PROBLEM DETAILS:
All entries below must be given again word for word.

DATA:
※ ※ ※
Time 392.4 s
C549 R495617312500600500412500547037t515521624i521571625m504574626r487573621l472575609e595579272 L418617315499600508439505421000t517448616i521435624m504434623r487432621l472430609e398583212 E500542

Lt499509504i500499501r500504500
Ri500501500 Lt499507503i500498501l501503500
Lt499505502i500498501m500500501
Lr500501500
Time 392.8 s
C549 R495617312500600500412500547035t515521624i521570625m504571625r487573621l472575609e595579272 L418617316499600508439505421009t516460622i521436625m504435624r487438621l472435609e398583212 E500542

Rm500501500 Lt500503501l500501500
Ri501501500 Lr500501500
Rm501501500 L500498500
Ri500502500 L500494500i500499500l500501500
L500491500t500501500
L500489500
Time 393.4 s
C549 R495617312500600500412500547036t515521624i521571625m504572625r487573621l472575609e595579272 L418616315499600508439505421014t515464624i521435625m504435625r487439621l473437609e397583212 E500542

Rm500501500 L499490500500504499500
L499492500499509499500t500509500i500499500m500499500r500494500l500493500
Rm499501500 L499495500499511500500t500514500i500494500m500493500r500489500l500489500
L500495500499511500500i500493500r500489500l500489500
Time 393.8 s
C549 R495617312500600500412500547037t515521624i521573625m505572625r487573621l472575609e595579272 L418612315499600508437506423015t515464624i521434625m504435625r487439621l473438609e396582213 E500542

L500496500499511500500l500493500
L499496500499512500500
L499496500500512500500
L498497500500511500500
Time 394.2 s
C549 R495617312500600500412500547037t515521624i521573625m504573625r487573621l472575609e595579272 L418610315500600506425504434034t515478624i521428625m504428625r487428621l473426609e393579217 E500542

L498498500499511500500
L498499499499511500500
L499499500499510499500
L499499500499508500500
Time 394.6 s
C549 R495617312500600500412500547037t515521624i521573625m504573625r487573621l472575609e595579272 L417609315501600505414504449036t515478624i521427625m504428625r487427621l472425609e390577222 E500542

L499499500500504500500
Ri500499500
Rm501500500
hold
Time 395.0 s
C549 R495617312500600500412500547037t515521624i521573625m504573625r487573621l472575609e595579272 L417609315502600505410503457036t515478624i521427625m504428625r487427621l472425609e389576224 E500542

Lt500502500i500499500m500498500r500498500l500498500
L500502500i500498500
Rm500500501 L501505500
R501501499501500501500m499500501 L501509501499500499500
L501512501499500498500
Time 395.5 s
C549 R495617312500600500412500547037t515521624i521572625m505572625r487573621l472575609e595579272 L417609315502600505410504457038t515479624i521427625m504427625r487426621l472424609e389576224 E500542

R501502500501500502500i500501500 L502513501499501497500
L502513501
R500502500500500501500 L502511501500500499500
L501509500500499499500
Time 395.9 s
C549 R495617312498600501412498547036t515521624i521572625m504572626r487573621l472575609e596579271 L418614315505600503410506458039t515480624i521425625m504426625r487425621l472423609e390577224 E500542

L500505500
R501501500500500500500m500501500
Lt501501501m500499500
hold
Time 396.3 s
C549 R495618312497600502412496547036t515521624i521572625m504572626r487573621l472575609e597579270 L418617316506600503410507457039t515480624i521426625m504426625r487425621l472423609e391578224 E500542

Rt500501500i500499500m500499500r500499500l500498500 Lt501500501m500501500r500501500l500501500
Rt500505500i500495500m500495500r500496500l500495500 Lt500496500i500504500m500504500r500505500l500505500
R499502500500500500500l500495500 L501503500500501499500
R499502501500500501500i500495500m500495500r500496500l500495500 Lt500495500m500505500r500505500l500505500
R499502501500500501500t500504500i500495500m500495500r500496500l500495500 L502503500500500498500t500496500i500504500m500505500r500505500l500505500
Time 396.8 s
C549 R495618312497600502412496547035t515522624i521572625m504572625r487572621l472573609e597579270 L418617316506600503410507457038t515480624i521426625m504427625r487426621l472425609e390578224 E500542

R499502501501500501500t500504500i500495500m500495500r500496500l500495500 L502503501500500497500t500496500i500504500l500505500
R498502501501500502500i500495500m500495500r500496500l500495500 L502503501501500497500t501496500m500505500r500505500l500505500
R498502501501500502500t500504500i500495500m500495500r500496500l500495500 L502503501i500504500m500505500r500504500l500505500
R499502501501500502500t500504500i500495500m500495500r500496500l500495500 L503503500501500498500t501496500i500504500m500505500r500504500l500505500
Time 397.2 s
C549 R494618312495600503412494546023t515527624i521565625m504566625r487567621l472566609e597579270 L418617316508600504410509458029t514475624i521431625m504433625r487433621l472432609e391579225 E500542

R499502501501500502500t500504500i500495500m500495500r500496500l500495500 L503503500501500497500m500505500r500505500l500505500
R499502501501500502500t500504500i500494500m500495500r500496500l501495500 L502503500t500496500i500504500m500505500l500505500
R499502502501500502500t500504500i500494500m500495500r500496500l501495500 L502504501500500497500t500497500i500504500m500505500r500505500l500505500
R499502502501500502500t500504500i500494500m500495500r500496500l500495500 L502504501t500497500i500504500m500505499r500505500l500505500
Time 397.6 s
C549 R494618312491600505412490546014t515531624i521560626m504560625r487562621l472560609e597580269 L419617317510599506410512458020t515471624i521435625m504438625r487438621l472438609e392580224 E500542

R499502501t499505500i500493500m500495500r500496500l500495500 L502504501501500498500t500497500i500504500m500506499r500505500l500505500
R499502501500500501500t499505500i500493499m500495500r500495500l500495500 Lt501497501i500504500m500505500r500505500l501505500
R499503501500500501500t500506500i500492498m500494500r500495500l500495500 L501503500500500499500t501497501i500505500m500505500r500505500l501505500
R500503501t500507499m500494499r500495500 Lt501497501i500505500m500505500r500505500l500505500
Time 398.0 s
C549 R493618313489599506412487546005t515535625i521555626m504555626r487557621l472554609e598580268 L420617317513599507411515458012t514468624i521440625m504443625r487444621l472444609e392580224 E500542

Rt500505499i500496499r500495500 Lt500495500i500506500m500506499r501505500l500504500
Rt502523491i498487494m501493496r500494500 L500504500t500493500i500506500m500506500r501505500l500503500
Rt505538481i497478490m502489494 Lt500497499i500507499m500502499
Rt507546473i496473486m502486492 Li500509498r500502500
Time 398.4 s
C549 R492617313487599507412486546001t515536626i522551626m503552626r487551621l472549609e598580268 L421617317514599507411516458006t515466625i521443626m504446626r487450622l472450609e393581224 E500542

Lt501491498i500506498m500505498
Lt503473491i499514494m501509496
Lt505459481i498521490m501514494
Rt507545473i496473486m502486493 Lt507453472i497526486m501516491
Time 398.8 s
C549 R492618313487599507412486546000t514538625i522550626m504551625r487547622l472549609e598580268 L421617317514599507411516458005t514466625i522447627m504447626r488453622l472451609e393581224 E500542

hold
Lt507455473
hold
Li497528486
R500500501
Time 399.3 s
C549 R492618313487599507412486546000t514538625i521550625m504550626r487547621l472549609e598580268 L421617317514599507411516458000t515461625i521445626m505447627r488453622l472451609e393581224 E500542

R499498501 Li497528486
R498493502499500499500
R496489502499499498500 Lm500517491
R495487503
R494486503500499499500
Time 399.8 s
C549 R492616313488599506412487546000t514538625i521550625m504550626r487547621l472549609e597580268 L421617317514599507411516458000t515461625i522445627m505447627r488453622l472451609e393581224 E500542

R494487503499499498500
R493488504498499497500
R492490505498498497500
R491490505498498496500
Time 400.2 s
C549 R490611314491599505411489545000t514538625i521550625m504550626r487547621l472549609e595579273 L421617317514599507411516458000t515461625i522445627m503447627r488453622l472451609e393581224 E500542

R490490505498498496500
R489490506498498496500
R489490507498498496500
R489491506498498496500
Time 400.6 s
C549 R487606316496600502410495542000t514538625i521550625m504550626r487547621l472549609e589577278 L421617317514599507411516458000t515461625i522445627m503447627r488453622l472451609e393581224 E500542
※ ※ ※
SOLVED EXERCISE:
Time 392.4 s
C549 R495617312500600500412500547037t515521624i521571625m504574626r487573621l472575609e595579272 L418617315499600508439505421000t517448616i521435624m504434623r487432621l472430609e398583212 E500542

Lt499509504i500499501r500504500
Ri500501500 Lt499507503i500498501l501503500
Lt499505502i500498501m500500501
Lr500501500
Time 392.8 s
C549 R495617312500600500412500547035t515521624i521570625m504571625r487573621l472575609e595579272 L418617316499600508439505421009t516460622i521436625m504435624r487438621l472435609e398583212 E500542

Rm500501500 Lt500503501l500501500
Ri501501500 Lr500501500
Rm501501500 L500498500
Ri500502500 L500494500i500499500l500501500
L500491500t500501500
L500489500
Time 393.4 s
C549 R495617312500600500412500547036t515521624i521571625m504572625r487573621l472575609e595579272 L418616315499600508439505421014t515464624i521435625m504435625r487439621l473437609e397583212 E500542

Rm500501500 L499490500500504499500
L499492500499509499500t500509500i500499500m500499500r500494500l500493500
Rm499501500 L499495500499511500500t500514500i500494500m500493500r500489500l500489500
L500495500499511500500i500493500r500489500l500489500
Time 393.8 s
C549 R495617312500600500412500547037t515521624i521573625m505572625r487573621l472575609e595579272 L418612315499600508437506423015t515464624i521434625m504435625r487439621l473438609e396582213 E500542

L500496500499511500500l500493500
L499496500499512500500
L499496500500512500500
L498497500500511500500
Time 394.2 s
C549 R495617312500600500412500547037t515521624i521573625m504573625r487573621l472575609e595579272 L418610315500600506425504434034t515478624i521428625m504428625r487428621l473426609e393579217 E500542

L498498500499511500500
L498499499499511500500
L499499500499510499500
L499499500499508500500
Time 394.6 s
C549 R495617312500600500412500547037t515521624i521573625m504573625r487573621l472575609e595579272 L417609315501600505414504449036t515478624i521427625m504428625r487427621l472425609e390577222 E500542

L499499500500504500500
Ri500499500
Rm501500500
hold
Time 395.0 s
C549 R495617312500600500412500547037t515521624i521573625m504573625r487573621l472575609e595579272 L417609315502600505410503457036t515478624i521427625m504428625r487427621l472425609e389576224 E500542

Lt500502500i500499500m500498500r500498500l500498500
L500502500i500498500
Rm500500501 L501505500
R501501499501500501500m499500501 L501509501499500499500
L501512501499500498500
Time 395.5 s
C549 R495617312500600500412500547037t515521624i521572625m505572625r487573621l472575609e595579272 L417609315502600505410504457038t515479624i521427625m504427625r487426621l472424609e389576224 E500542

R501502500501500502500i500501500 L502513501499501497500
L502513501
R500502500500500501500 L502511501500500499500
L501509500500499499500
Time 395.9 s
C549 R495617312498600501412498547036t515521624i521572625m504572626r487573621l472575609e596579271 L418614315505600503410506458039t515480624i521425625m504426625r487425621l472423609e390577224 E500542

L500505500
R501501500500500500500m500501500
Lt501501501m500499500
hold
Time 396.3 s
C549 R495618312497600502412496547036t515521624i521572625m504572626r487573621l472575609e597579270 L418617316506600503410507457039t515480624i521426625m504426625r487425621l472423609e391578224 E500542

Rt500501500i500499500m500499500r500499500l500498500 Lt501500501m500501500r500501500l500501500
Rt500505500i500495500m500495500r500496500l500495500 Lt500496500i500504500m500504500r500505500l500505500
R499502500500500500500l500495500 L501503500500501499500
R499502501500500501500i500495500m500495500r500496500l500495500 Lt500495500m500505500r500505500l500505500
R499502501500500501500t500504500i500495500m500495500r500496500l500495500 L502503500500500498500t500496500i500504500m500505500r500505500l500505500
Time 396.8 s
C549 R495618312497600502412496547035t515522624i521572625m504572625r487572621l472573609e597579270 L418617316506600503410507457038t515480624i521426625m504427625r487426621l472425609e390578224 E500542

R499502501501500501500t500504500i500495500m500495500r500496500l500495500 L502503501500500497500t500496500i500504500l500505500
R498502501501500502500i500495500m500495500r500496500l500495500 L502503501501500497500t501496500m500505500r500505500l500505500
R498502501501500502500t500504500i500495500m500495500r500496500l500495500 L502503501i500504500m500505500r500504500l500505500
R499502501501500502500t500504500i500495500m500495500r500496500l500495500 L503503500501500498500t501496500i500504500m500505500r500504500l500505500
Time 397.2 s
C549 R494618312495600503412494546023t515527624i521565625m504566625r487567621l472566609e597579270 L418617316508600504410509458029t514475624i521431625m504433625r487433621l472432609e391579225 E500542

R499502501501500502500t500504500i500495500m500495500r500496500l500495500 L503503500501500497500m500505500r500505500l500505500
R499502501501500502500t500504500i500494500m500495500r500496500l501495500 L502503500t500496500i500504500m500505500l500505500
R499502502501500502500t500504500i500494500m500495500r500496500l501495500 L502504501500500497500t500497500i500504500m500505500r500505500l500505500
R499502502501500502500t500504500i500494500m500495500r500496500l500495500 L502504501t500497500i500504500m500505499r500505500l500505500
Time 397.6 s
C549 R494618312491600505412490546014t515531624i521560626m504560625r487562621l472560609e597580269 L419617317510599506410512458020t515471624i521435625m504438625r487438621l472438609e392580224 E500542

R499502501t499505500i500493500m500495500r500496500l500495500 L502504501501500498500t500497500i500504500m500506499r500505500l500505500
R499502501500500501500t499505500i500493499m500495500r500495500l500495500 Lt501497501i500504500m500505500r500505500l501505500
R499503501500500501500t500506500i500492498m500494500r500495500l500495500 L501503500500500499500t501497501i500505500m500505500r500505500l501505500
R500503501t500507499m500494499r500495500 Lt501497501i500505500m500505500r500505500l500505500
Time 398.0 s
C549 R493618313489599506412487546005t515535625i521555626m504555626r487557621l472554609e598580268 L420617317513599507411515458012t514468624i521440625m504443625r487444621l472444609e392580224 E500542

Rt500505499i500496499r500495500 Lt500495500i500506500m500506499r501505500l500504500
Rt502523491i498487494m501493496r500494500 L500504500t500493500i500506500m500506500r501505500l500503500
Rt505538481i497478490m502489494 Lt500497499i500507499m500502499
Rt507546473i496473486m502486492 Li500509498r500502500
Time 398.4 s
C549 R492617313487599507412486546001t515536626i522551626m503552626r487551621l472549609e598580268 L421617317514599507411516458006t515466625i521443626m504446626r487450622l472450609e393581224 E500542

Lt501491498i500506498m500505498
Lt503473491i499514494m501509496
Lt505459481i498521490m501514494
Rt507545473i496473486m502486493 Lt507453472i497526486m501516491
Time 398.8 s
C549 R492618313487599507412486546000t514538625i522550626m504551625r487547622l472549609e598580268 L421617317514599507411516458005t514466625i522447627m504447626r488453622l472451609e393581224 E500542

hold
Lt507455473
hold
Li497528486
R500500501
Time 399.3 s
C549 R492618313487599507412486546000t514538625i521550625m504550626r487547621l472549609e598580268 L421617317514599507411516458000t515461625i521445626m505447627r488453622l472451609e393581224 E500542

R499498501 Li497528486
R498493502499500499500
R496489502499499498500 Lm500517491
R495487503
R494486503500499499500
Time 399.8 s
C549 R492616313488599506412487546000t514538625i521550625m504550626r487547621l472549609e597580268 L421617317514599507411516458000t515461625i522445627m505447627r488453622l472451609e393581224 E500542

R494487503499499498500
R493488504498499497500
R492490505498498497500
R491490505498498496500
Time 400.2 s
C549 R490611314491599505411489545000t514538625i521550625m504550626r487547621l472549609e595579273 L421617317514599507411516458000t515461625i522445627m503447627r488453622l472451609e393581224 E500542

R490490505498498496500
R489490506498498496500
R489490507498498496500
R489491506498498496500
Time 400.6 s
C549 R487606316496600502410495542000t514538625i521550625m504550626r487547621l472549609e589577278 L421617317514599507411516458000t515461625i522445627m503447627r488453622l472451609e393581224 E500542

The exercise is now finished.